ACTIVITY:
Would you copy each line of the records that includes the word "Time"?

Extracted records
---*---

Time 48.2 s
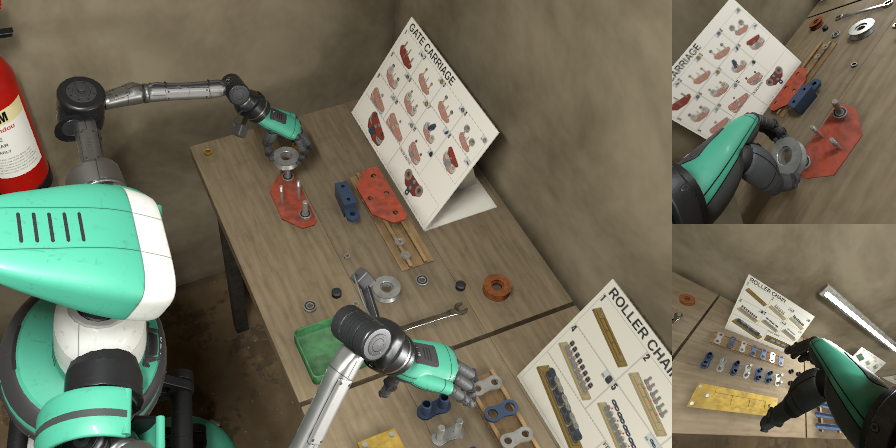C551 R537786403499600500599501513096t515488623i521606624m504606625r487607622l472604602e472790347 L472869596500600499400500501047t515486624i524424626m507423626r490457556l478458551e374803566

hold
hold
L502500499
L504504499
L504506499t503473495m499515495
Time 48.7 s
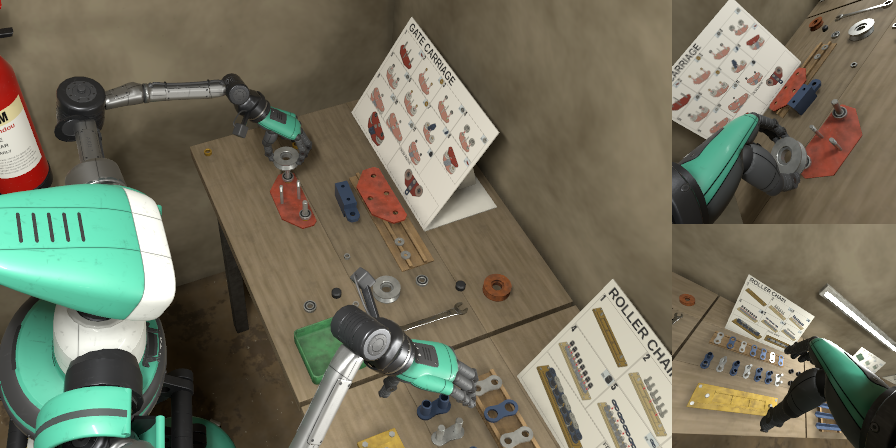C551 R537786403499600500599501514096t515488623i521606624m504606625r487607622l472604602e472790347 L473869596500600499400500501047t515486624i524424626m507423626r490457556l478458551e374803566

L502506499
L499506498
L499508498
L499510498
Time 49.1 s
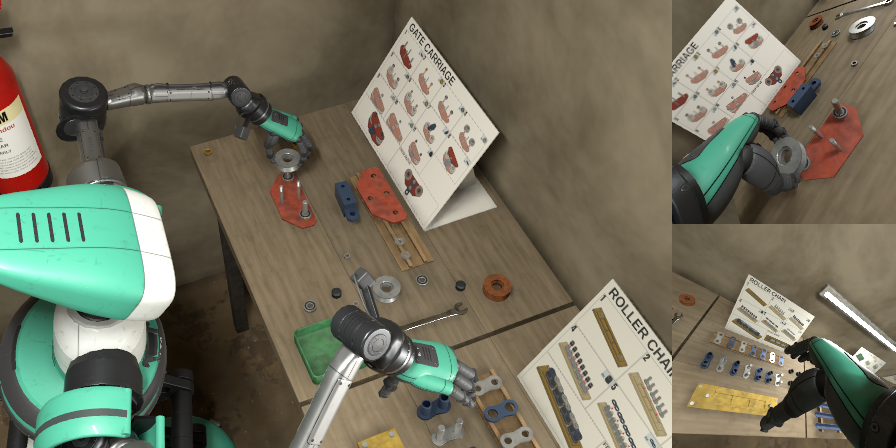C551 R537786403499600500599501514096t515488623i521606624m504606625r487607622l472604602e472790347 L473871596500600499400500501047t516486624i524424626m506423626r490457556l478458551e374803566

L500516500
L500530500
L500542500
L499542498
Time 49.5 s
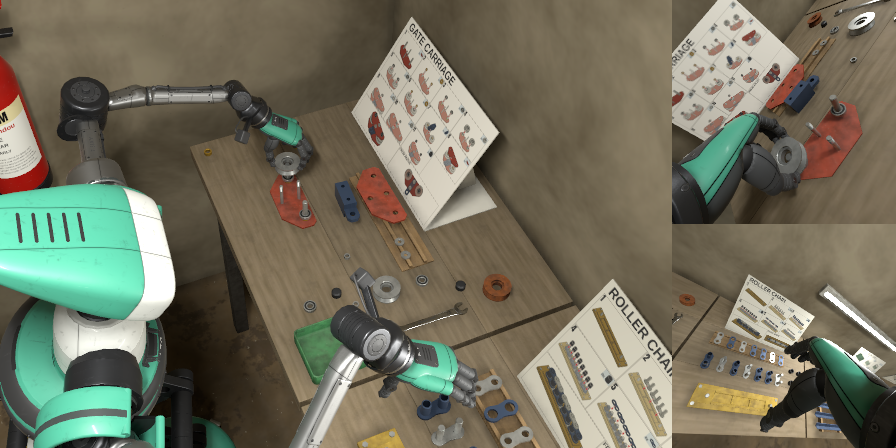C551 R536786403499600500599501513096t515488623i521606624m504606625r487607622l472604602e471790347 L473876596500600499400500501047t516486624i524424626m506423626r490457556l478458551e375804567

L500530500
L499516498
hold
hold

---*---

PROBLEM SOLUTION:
Time 48.2 s
Time 48.7 s
Time 49.1 s
Time 49.5 s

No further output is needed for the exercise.